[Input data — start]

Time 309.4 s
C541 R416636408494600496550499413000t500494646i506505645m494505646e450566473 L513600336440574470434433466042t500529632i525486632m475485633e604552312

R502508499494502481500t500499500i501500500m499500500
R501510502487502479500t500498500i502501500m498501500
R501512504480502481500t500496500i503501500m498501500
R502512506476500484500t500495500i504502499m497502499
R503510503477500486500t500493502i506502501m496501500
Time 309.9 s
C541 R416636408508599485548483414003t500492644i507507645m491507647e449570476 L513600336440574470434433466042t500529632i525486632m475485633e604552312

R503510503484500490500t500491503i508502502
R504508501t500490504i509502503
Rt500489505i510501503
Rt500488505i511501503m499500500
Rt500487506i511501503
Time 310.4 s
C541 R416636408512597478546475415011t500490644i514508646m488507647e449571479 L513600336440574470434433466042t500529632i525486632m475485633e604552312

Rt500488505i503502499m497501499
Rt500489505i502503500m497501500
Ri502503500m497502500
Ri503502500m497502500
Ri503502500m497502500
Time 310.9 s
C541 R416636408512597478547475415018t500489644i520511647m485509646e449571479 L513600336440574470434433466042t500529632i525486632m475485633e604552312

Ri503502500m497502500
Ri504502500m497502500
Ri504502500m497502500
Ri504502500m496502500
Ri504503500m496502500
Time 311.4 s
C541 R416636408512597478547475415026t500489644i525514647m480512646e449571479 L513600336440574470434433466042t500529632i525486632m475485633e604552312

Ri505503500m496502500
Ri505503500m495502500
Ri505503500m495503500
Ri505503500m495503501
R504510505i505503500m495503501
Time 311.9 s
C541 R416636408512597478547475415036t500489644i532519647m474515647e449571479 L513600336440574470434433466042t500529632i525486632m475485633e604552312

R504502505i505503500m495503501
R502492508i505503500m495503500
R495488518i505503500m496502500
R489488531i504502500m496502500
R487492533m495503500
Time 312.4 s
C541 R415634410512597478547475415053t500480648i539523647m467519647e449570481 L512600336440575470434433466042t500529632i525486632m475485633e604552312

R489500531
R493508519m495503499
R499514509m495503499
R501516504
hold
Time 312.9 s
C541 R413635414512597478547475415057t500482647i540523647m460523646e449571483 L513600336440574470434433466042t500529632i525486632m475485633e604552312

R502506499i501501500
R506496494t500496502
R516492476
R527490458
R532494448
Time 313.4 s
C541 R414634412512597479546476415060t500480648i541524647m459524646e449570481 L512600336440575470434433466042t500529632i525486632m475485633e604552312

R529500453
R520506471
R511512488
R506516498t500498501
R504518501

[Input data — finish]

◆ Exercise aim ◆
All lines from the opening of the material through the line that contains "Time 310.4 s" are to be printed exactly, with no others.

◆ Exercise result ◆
Time 309.4 s
C541 R416636408494600496550499413000t500494646i506505645m494505646e450566473 L513600336440574470434433466042t500529632i525486632m475485633e604552312

R502508499494502481500t500499500i501500500m499500500
R501510502487502479500t500498500i502501500m498501500
R501512504480502481500t500496500i503501500m498501500
R502512506476500484500t500495500i504502499m497502499
R503510503477500486500t500493502i506502501m496501500
Time 309.9 s
C541 R416636408508599485548483414003t500492644i507507645m491507647e449570476 L513600336440574470434433466042t500529632i525486632m475485633e604552312

R503510503484500490500t500491503i508502502
R504508501t500490504i509502503
Rt500489505i510501503
Rt500488505i511501503m499500500
Rt500487506i511501503
Time 310.4 s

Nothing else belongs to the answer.